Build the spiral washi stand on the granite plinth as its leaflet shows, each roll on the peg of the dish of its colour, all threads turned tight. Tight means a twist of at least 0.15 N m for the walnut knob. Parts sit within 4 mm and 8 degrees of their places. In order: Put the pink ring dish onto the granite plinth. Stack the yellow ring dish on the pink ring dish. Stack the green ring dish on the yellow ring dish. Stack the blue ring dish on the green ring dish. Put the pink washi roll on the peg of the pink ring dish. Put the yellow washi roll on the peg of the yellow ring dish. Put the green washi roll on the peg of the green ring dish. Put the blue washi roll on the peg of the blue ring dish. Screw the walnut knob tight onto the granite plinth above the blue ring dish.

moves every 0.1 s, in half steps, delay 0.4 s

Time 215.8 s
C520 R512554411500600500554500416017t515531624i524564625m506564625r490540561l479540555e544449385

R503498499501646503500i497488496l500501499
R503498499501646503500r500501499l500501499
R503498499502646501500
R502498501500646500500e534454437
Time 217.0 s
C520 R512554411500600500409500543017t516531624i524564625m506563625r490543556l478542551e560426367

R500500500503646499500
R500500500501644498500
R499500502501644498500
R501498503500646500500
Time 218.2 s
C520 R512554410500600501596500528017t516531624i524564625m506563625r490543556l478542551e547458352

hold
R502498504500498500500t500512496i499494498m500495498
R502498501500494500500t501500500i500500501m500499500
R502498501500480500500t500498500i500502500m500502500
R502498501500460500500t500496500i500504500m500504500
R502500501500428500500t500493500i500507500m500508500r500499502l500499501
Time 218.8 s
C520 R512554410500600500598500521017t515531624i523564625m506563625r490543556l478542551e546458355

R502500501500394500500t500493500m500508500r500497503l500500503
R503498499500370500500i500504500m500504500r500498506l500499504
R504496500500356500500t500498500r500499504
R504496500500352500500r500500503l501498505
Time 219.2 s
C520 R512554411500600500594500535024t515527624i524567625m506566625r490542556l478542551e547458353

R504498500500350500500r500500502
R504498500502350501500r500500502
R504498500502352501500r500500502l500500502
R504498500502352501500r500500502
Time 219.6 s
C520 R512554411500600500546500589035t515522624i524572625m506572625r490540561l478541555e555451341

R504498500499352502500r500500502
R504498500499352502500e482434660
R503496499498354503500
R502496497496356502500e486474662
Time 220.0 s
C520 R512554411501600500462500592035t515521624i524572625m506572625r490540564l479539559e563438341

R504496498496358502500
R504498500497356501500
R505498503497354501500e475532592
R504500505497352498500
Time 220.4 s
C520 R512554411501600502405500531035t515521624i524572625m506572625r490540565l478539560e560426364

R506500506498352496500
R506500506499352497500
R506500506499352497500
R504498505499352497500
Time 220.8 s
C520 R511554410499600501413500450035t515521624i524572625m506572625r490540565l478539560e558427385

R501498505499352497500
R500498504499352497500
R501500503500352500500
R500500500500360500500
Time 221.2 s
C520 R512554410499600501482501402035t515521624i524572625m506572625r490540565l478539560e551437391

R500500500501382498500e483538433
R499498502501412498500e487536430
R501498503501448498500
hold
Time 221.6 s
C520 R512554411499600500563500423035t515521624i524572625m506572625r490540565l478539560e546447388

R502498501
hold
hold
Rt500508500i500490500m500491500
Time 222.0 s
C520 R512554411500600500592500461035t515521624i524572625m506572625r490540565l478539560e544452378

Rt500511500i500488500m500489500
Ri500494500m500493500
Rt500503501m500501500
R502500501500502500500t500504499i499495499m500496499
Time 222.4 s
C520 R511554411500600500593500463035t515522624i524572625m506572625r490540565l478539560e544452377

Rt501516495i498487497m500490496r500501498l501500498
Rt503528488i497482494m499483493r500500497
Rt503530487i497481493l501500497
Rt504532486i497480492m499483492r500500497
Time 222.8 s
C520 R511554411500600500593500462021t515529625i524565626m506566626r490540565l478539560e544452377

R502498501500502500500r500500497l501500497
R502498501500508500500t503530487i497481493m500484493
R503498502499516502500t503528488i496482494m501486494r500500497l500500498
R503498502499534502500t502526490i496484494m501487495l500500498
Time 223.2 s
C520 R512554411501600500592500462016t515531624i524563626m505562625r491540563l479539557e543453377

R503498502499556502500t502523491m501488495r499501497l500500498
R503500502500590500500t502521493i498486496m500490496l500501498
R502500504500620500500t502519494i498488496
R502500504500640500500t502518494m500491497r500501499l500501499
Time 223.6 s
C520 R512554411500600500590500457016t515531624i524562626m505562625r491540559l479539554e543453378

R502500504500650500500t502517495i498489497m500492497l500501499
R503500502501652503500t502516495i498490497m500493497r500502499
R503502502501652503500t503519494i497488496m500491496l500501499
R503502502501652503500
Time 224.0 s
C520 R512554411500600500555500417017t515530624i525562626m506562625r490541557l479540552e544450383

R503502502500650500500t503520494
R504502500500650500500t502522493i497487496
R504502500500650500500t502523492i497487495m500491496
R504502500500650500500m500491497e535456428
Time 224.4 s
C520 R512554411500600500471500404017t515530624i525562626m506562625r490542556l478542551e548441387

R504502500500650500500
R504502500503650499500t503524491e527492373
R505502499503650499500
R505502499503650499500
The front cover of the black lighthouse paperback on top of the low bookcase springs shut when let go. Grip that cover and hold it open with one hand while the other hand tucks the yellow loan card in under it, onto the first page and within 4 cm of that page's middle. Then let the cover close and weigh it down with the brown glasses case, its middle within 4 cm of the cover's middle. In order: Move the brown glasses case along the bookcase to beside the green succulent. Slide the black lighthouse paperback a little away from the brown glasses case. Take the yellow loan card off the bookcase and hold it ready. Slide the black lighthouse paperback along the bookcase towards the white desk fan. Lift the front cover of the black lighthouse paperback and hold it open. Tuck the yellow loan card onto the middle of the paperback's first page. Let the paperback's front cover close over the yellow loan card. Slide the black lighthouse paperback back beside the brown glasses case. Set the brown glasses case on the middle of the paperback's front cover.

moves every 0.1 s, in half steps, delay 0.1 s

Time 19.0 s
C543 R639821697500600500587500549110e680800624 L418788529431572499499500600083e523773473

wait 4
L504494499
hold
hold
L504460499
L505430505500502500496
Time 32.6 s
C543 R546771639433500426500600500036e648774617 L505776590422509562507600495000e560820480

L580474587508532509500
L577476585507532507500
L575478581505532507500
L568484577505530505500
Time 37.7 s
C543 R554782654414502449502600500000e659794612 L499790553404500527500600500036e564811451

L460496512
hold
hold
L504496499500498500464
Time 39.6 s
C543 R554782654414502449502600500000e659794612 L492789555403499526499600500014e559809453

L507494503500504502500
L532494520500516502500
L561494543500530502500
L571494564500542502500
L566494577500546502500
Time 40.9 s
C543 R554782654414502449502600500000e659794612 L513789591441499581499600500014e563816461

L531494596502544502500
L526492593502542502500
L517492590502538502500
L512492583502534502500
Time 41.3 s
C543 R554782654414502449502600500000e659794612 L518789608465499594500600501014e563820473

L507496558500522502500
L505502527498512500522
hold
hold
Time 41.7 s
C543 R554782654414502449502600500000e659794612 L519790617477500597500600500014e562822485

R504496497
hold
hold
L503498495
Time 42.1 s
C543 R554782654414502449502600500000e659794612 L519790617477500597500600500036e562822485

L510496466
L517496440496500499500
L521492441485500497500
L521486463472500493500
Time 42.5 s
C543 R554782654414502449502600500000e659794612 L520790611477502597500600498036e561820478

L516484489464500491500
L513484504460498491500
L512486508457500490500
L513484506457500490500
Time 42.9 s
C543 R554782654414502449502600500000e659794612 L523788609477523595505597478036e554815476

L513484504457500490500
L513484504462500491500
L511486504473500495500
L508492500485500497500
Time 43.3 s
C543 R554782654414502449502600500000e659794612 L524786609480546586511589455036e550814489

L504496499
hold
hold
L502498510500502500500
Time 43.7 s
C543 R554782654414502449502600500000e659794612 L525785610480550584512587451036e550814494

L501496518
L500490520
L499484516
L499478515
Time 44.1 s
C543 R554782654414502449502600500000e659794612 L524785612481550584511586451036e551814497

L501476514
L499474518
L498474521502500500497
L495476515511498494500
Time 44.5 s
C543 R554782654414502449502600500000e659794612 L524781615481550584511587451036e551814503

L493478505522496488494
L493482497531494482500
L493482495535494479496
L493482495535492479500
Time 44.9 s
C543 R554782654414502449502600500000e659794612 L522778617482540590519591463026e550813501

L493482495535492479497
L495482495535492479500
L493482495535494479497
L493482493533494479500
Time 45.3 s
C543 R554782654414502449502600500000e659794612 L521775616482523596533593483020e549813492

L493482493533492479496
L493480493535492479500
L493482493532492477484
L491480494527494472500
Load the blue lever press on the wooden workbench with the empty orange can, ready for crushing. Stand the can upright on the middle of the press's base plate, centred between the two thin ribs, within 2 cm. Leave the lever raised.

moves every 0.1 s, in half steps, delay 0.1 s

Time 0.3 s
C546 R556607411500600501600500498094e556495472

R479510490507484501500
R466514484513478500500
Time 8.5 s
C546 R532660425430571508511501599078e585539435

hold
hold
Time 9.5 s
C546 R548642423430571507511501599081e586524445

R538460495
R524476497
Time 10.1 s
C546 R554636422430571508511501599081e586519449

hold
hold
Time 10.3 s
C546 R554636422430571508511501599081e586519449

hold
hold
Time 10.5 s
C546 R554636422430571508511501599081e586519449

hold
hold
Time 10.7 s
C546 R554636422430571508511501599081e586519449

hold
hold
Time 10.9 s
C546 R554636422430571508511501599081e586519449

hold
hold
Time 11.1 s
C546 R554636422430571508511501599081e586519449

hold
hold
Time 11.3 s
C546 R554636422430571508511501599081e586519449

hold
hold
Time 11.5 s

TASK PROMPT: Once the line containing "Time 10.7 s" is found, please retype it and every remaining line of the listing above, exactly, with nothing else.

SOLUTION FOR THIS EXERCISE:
Time 10.7 s
C546 R554636422430571508511501599081e586519449

hold
hold
Time 10.9 s
C546 R554636422430571508511501599081e586519449

hold
hold
Time 11.1 s
C546 R554636422430571508511501599081e586519449

hold
hold
Time 11.3 s
C546 R554636422430571508511501599081e586519449

hold
hold
Time 11.5 s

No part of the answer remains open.